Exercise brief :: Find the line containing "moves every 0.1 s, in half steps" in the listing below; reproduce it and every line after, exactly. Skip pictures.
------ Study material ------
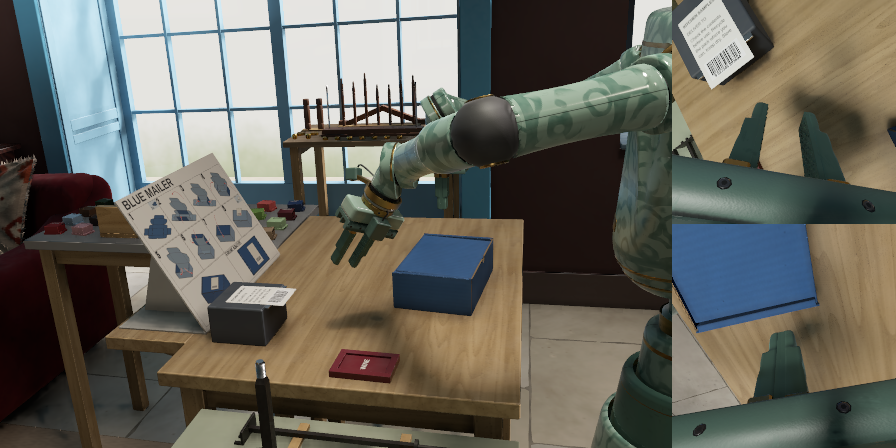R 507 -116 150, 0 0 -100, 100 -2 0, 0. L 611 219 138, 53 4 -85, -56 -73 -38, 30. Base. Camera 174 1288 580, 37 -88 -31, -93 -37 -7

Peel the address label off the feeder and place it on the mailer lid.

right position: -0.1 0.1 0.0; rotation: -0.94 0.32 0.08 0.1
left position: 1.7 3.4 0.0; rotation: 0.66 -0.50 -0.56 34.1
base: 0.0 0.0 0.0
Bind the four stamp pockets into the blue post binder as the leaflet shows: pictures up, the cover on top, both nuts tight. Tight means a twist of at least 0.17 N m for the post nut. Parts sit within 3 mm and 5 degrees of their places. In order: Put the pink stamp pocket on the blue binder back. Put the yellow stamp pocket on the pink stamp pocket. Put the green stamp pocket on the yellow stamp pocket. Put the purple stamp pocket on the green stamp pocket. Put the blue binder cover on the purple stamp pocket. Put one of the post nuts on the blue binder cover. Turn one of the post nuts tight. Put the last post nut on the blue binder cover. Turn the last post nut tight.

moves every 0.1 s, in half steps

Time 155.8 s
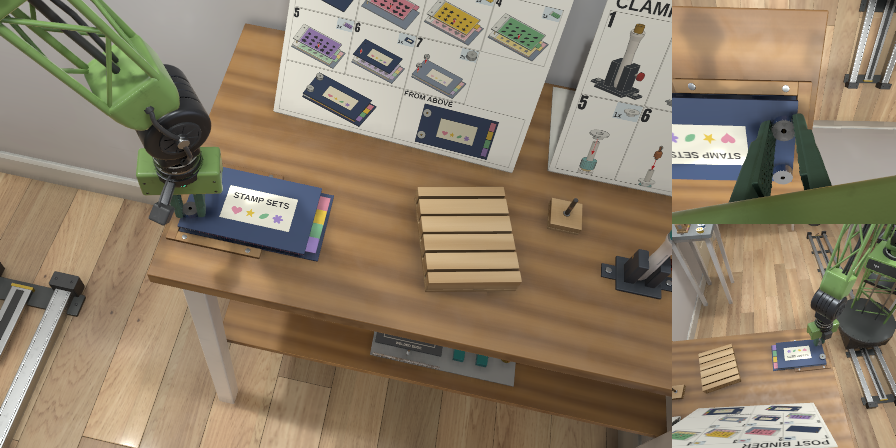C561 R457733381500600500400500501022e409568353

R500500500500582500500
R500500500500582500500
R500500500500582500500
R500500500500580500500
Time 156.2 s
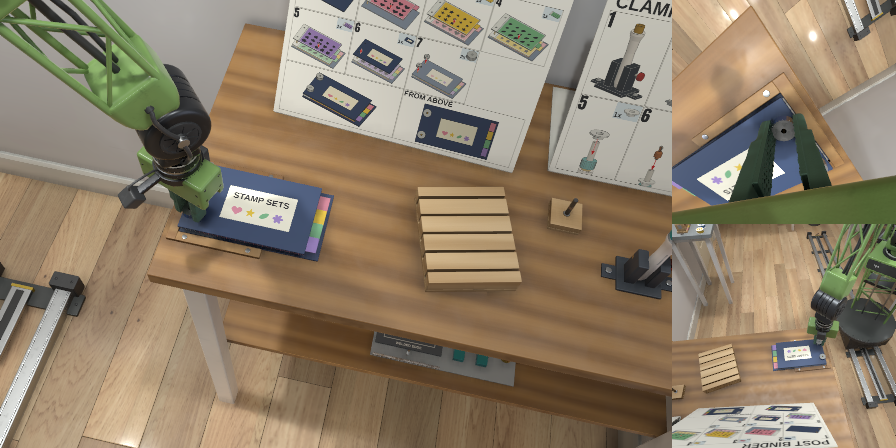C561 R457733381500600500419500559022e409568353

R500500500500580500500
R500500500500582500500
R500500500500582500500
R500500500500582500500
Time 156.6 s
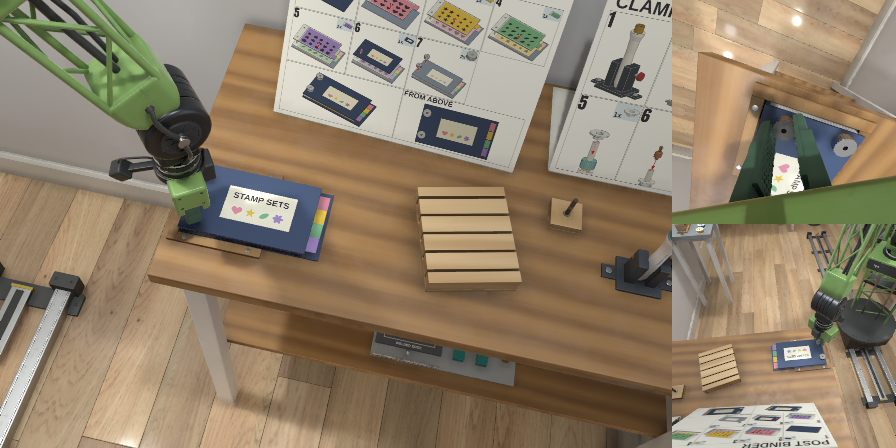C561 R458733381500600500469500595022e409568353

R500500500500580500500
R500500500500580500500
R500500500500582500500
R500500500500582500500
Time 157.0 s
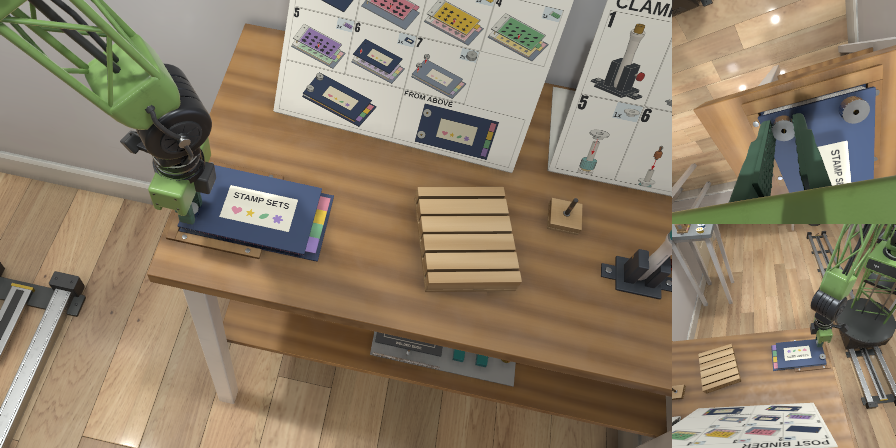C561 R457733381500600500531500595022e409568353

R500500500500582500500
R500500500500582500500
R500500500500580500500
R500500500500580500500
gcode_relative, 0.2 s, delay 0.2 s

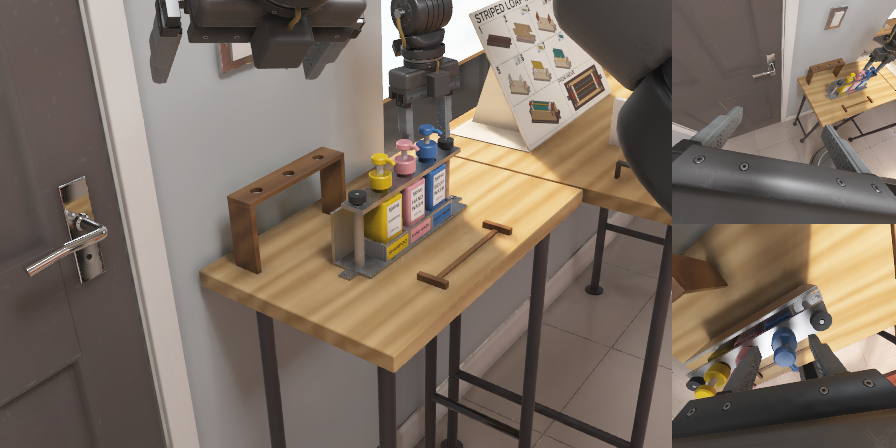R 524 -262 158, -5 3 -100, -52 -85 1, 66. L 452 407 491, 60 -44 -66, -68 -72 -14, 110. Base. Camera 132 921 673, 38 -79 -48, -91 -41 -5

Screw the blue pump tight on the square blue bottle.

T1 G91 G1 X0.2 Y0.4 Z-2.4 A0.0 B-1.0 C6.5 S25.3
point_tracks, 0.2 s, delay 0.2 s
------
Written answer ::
moves every 0.1 s, in half steps

Time 155.8 s
C561 R457733381500600500400500501022e409568353

R500500500500582500500
R500500500500582500500
R500500500500582500500
R500500500500580500500
Time 156.2 s
C561 R457733381500600500419500559022e409568353

R500500500500580500500
R500500500500582500500
R500500500500582500500
R500500500500582500500
Time 156.6 s
C561 R458733381500600500469500595022e409568353

R500500500500580500500
R500500500500580500500
R500500500500582500500
R500500500500582500500
Time 157.0 s
C561 R457733381500600500531500595022e409568353

R500500500500582500500
R500500500500582500500
R500500500500580500500
R500500500500580500500
gcode_relative, 0.2 s, delay 0.2 s

R 524 -262 158, -5 3 -100, -52 -85 1, 66. L 452 407 491, 60 -44 -66, -68 -72 -14, 110. Base. Camera 132 921 673, 38 -79 -48, -91 -41 -5

Screw the blue pump tight on the square blue bottle.

T1 G91 G1 X0.2 Y0.4 Z-2.4 A0.0 B-1.0 C6.5 S25.3
point_tracks, 0.2 s, delay 0.2 s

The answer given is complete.